Taxonomic classification, core genome comparison, unique methylated thiol-specific methanogenic metabolism and obligate heterotrophy all agree that WSA2 is a novel Euryarchaeota class with distinct features from other methanogens. Their heterotrophic, auxotrophic and ammonia-dependent nature is unique and yet appropriate for the organic-rich anaerobic environments they are often associated with (that is, wastewater treatment sludge and marine sediments) where fermentation and methanogenesis produce the required carbon sources (acetate, propionate and CO2), amino acids, ammonia (Blair and Carter, 1992; Lettinga, 1995) and possibly free CoM. Moreover, fermentative degradation of methionine and methoxylated compounds may yield sufficient DMS to support methanogenesis (Kadota and Ishida, 1972; Zinder and Brock, 1978; Finster et al., 1990; Kiene and Hines, 1995). Thus, we suspect that this novel archaeon is adapted to performing methanogenesis in eutrophic anaerobic environments and bridging the carbon and sulfur cycles. In addition, the existence of a dedicated H2-oxidizing methylated thiol reducing methanogen can significantly change our thermodynamic understanding of anaerobic ecosystems. Typical CO2-reducing methanogenesis (4H2+HCO3→CH4+3H2O: ΔG°′=−135.56 kJ mol CH4−1) rapidly becomes thermodynamically unfavorable as H2 concentration decreases due to the high stoichiometry of input H2 to generated CH4 (4:1) in contrast with the low stoichiometry (1:1) of WSA2-like methanogenesis (for example, H2+DMS→CH4+CH3SH: ΔG°′=−161.14 kJ mol CH4−1). For example, at 10 Pa H2, CO2 reduction would only yield −18.48 kJ mol CH4−1, while DMS reduction would yied −140.04 kJ mol CH4−1 (50 kPa CH4, 100 μm thiols, 50 mm bicarbonate). In theory, WSA2-like methyl reduction could thrive under low H2 concentrations and maintain H2 lower than CO2-reducing methanogenesis to support H2 producers (that is, syntrophs and fermenters) and also compete against sulfate reducers (4H2+SO42−+H+→HS+4H2O: ΔG°′=−152.2 kJ mol−1).

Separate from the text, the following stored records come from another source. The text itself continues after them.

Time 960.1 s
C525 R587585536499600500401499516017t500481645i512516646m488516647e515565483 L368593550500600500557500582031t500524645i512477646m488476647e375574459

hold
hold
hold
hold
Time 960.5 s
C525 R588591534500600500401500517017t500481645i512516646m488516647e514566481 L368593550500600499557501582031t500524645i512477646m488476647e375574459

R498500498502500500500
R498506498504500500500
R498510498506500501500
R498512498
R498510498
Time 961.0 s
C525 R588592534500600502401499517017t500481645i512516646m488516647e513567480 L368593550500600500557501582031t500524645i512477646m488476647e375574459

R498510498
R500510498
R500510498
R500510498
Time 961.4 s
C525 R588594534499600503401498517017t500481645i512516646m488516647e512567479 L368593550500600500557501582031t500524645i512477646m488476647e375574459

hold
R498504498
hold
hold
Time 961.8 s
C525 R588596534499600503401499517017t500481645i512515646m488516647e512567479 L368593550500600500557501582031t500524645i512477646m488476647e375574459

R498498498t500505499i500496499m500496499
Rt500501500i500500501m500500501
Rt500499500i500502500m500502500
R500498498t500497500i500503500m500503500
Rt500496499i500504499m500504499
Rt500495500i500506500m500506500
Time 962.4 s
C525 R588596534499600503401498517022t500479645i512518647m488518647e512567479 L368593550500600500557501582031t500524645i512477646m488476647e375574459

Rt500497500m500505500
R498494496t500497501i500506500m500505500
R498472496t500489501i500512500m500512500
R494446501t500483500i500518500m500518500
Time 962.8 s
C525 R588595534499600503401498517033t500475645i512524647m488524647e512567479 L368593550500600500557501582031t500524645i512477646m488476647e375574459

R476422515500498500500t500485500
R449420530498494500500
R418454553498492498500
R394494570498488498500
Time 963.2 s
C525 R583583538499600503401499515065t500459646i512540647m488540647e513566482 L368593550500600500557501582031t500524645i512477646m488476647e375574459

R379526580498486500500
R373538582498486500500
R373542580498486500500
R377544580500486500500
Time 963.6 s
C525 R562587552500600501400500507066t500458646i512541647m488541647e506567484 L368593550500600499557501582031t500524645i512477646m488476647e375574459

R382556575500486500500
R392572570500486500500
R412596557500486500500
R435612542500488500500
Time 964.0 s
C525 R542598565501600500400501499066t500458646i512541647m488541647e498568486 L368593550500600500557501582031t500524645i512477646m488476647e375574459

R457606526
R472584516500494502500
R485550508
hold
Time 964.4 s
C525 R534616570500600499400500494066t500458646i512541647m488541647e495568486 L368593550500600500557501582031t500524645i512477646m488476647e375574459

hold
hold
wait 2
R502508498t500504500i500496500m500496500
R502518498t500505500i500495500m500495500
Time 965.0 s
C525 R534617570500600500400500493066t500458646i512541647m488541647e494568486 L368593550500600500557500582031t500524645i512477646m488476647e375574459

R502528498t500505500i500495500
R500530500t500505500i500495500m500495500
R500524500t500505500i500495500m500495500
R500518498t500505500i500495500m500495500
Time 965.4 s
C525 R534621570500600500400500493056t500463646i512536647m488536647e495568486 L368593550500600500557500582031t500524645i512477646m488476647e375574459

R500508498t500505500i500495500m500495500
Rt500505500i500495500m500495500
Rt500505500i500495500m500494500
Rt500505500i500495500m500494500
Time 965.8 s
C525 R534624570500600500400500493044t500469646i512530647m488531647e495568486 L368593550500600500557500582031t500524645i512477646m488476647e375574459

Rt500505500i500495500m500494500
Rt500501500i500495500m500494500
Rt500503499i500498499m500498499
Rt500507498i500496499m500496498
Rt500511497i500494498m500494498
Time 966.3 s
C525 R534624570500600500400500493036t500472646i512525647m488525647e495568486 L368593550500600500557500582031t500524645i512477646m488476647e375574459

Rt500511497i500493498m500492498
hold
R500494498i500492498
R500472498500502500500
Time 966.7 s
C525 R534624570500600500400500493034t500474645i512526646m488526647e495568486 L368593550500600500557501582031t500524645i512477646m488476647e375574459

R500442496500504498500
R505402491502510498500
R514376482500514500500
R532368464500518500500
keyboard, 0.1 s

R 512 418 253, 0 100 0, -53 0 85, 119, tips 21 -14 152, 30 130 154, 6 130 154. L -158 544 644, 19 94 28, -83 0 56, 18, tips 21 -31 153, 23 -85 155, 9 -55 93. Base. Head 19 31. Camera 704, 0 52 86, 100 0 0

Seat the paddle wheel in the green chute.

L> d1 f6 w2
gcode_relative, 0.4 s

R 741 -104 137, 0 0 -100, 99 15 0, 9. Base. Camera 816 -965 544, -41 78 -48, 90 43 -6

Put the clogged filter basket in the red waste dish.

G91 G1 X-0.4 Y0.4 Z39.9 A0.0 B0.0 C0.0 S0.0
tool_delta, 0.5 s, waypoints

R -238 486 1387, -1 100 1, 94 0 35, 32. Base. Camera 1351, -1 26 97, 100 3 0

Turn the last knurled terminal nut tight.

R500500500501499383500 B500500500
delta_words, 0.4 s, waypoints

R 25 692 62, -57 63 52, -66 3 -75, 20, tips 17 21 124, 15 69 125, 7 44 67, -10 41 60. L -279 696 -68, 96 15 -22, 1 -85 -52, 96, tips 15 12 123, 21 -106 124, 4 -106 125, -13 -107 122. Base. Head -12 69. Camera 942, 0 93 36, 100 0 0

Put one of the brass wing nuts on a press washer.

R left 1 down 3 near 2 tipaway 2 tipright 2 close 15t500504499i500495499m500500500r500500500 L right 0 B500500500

Thus, WSA2 may have an essential and overlooked ecological role for syntrophy in methanogenic environments (for example, anaerobic digestion) and competitive methanogenesis in sulfate-reducing environments (for example, marine sediments).

Besides these unique features, WSA2 has signatures of cytochrome-independent methanogenesis (heterodisulfide reductase–methylviologen-reducing hydrogenase energy conservation), Methanosarcinales and Methanococcales F420 modification, and Methanosphaera and Methanomassiliicoccales internal H2 cycling. In addition, characterization of WSA2 expands the phylogenetic range of methanogen heterotrophy. In conclusion, we present the first detailed description of the sixth methanogen class WSA2 as a significant step forward in understanding methanogen phylogeny, metabolic diversity and contribution to global biogeochemical cycles with provisional class and species assignment of ‘Candidatus Methanofastidiosa’ class. nov. (Me.tha.no.fas.tid.i.o'sa. N.L. pref. methano-, pertaining to methane; N.L. f. adj. fastidiosa, highly critical; referring to the nutritional fastidiousness of the organism, particularly on primary isolation) and ‘Candidatus Methanofastidiosum methylthiophilus’ gen. nov. sp. nov. (Me.tha.no.fas.tid.i.o'sum. N.L. pref. methano-, pertaining to methane; N.L. neut. adj. fastidiosum, highly critical; referring to the nutritional fastidiousness of the organism, particularly on primary isolation/me.thyl.thi.o'phi.lus.M.L.n. methy l, the methyl group; thi.o′phi.lus. Gr. n. thio n sulfur; Gr. adj. phylos loving; N.L. neut. adj. methylthiophilus methyl- and sulfur- loving).